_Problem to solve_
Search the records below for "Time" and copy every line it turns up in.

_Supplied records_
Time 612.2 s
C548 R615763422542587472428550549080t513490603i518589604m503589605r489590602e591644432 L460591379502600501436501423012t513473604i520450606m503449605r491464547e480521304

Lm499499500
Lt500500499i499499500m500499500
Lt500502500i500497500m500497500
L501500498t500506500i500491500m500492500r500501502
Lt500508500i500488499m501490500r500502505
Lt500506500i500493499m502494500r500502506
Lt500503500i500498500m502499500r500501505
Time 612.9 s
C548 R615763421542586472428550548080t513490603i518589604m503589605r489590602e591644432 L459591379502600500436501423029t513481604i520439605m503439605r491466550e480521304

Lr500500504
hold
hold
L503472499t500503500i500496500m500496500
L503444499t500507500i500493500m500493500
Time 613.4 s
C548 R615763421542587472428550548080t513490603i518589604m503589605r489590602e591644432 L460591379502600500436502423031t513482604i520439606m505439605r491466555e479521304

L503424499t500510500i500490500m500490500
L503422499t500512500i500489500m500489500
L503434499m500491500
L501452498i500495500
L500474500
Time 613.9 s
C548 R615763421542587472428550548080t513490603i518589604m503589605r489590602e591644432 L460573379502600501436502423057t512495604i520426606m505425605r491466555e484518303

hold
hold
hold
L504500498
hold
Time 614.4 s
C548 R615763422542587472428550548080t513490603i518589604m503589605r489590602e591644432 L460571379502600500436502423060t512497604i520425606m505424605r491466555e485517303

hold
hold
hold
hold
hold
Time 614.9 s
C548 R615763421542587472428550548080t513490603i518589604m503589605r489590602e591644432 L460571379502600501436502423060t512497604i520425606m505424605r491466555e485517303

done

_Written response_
Time 612.2 s
Time 612.9 s
Time 613.4 s
Time 613.9 s
Time 614.4 s
Time 614.9 s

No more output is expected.